An Aberdeen University report has dived into overlooked negatives that being ‘Europe’s Oil Capital’ has brought the Granite City.
The report, brought in collaboration with environmental campaign group Uplift, outlines that following the North East’s commitment to oil and gas, the city saw a decline in traditional industries, increased pressure on housing and local authorities and growing inequality, among other issues.
It has been well-documented how the hydrocarbon industry has benefited Aberdeen, and this study does not shy away from that, explaining that the population of Aberdeen was in decline before the oil and there was an unemployment issue across the country, both issues the hydrocarbon industry turned around in the Granite City.
High-paying jobs came to the city as oil and gas firms moved in which not only benefited the people working in the industry but the local economy as well.
However, Daria Shapovalova, Tavis Potts, John Bone and Keith A. Bender’s research, which will sit within a wider body of work, also shows the other side of the coin.
Citing the decline of the Granite City’s papermaking, fish processing, textiles and clothing industries, the report quotes an academic article written by M.G. Lloyd and D. Newlands in 1989.
The article that was initially published in the Scottish Geographic Magazine reads: “competition with oil raised the costs and reduced the availability of labour and property to non-oil firms.”
“Those non-oil industries already in decline saw an acceleration of that decline. Other firms seeking to maintain or expand output and employment were unable to do so”.
Between 1977 and 1981 Aberdeen lost a quarter of its jobs in food processing and a fifth of its engineering, shipbuilding and textiles.
And while new jobs were being created by oil and gas, the University of Aberdeen’s research indicates that many of these positions went to newcomers to the city.
However, In 1982, the whole of the North East was removed from regional policy assistance due to low unemployment. Despite traditional industries seeing a downturn, overall unemployment was low and no targeted measures were adopted at the time.
Impact on housing now and then
Between 1975 and 1991, some 15,000 new houses were built in Aberdeen, with even more being built in the north-east region.
House prices were rising at a rate of 18% per year which ranked the region amongst the most expensive places to buy a home in the UK.
Not everyone could afford the expensive properties in Aberdeen, the then Grampian Regional Council stated: “the scale of oil developments…has contributed to difficulties for local population in finding adequate housing by means of increasing the price of private housing and by inflating the demand for limited public sector housing.”
It is reported that those most affected were young children, the elderly, young couples and pregnant women.
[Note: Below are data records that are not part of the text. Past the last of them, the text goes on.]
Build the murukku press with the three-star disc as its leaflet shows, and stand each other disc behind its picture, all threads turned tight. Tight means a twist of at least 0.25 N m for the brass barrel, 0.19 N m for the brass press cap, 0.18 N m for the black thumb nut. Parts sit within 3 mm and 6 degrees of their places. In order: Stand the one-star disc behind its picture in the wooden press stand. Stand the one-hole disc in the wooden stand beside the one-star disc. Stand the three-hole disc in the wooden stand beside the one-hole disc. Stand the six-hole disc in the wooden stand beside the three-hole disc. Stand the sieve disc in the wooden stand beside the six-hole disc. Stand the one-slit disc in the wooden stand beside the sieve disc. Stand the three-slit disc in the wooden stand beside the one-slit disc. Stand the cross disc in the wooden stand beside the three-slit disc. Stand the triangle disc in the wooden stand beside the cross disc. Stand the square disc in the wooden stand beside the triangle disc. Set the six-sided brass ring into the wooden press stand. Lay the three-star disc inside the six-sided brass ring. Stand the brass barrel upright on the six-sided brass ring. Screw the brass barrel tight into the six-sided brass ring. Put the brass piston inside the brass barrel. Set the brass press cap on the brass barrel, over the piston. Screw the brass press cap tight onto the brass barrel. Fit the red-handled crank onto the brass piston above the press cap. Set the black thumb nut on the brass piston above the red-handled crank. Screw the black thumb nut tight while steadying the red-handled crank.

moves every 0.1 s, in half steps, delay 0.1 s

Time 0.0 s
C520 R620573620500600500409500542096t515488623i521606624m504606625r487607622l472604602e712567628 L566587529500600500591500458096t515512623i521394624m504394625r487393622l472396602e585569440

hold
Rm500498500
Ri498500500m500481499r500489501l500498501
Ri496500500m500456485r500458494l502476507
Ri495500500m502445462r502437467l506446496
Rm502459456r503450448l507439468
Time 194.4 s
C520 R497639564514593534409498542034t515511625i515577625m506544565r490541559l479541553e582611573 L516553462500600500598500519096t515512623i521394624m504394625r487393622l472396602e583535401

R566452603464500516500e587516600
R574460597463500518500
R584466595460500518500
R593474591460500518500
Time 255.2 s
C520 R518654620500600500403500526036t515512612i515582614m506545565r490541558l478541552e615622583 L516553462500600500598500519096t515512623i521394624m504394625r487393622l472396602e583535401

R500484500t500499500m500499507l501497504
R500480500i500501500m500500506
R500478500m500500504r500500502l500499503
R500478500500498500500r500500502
The research cites a 2022 article in Energy Voice that showed the impact of the oil and gas sector on housing is still an issue in the city.
In that article, Joni Esson of Esson & Aberdein said: “The property market in Aberdeen and the North East could be on the cusp of a rebound due to renewed confidence in the oil and gas sector.
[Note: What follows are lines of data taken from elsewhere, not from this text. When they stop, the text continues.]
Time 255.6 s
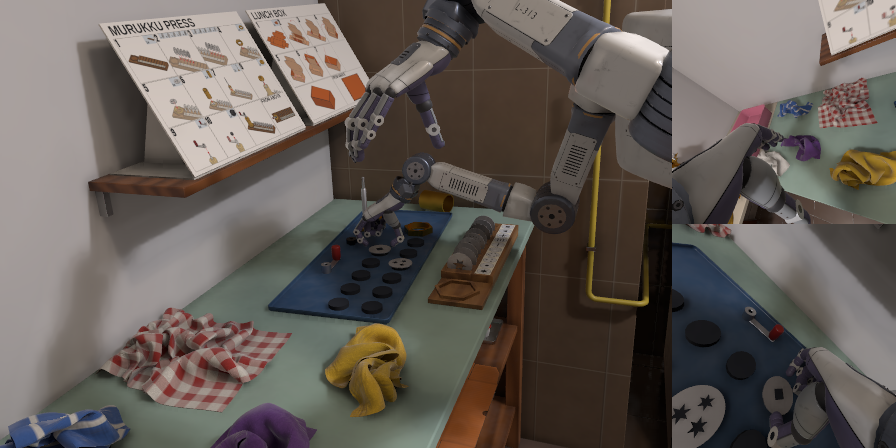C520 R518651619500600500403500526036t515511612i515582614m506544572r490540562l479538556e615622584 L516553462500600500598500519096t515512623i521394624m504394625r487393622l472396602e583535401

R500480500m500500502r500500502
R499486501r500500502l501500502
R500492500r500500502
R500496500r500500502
“With higher oil prices and continued uncertainty in Europe due to the war in Ukraine, governments are revising their energy policies and the UK is no different in that it will try to extract as much hydrocarbons as possible.
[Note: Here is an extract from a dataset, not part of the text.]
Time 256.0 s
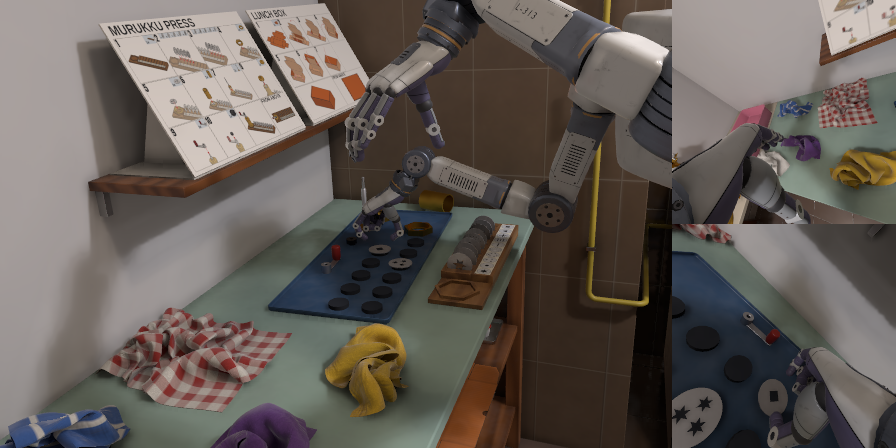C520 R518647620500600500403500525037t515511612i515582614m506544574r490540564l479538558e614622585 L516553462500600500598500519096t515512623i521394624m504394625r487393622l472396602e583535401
“This is bound to have an impact on the housing market in Europe’s oil capital and tied in with a huge increase in renewable energy sector activity, Aberdeen will attract an influx of skilled workers who will need new homes.”
Inequality
In the late 1980s, it was reported that the government failed to provide adequate support to combat the financial inequality in Aberdeen.
The research explains that despite bringing high-paying jobs to the region, the oil boom “favoured men rather than women, and middle class rather than working-class people.”
This created a greater disparity between the earning of men and women in the region at the time.
According to the University of Aberdeen research: “The idea of trickle-down of benefits did not seem to materialise all throughout the city”
Overall, despite bringing prosperity to many in the region, the oil and gas industry in Aberdeen furthered the divide between those with the most in society and those with the least.
Nort-east Scottish Conservative MSP Douglas Lumsden agreed with the findings of this report, however, he pointed to more recent examples than those listed in the Aberdeen University research.
Mr Lumsden said: “The notion that everything is rosy in Aberdeen because it is seen as the ‘oil and gas capital of Europe’ is completely misleading.
“Hundreds of jobs have been lost from the collapse of Stoneywood paper mill while a quarter of shops still sit empty on Union Street.
“Our city raises almost double the Scottish average of its council funding through council tax and business rates yet has the lowest funded local authority in the country.
“The SNP’s unfair rates regime is killing businesses across Aberdeen with firms choosing to demolish their premises to save money as the current system, based on 2015 economic conditions, is driving people away and stifling investment.”
This comes as SNP leadership candidate Ash Regan told The Press and Journal that her party has “neglected” the north of Scotland over road dualling failures and plans to shift away from oil and gas.
Ms Regan said: “It’s worse than I thought. People in the north-east just feel that they’ve really been neglected over the last while by the direction the SNP has been taking.”
Aberdeen and Grampian Chamber of Commerce were approached, however, declined to comment on this issue.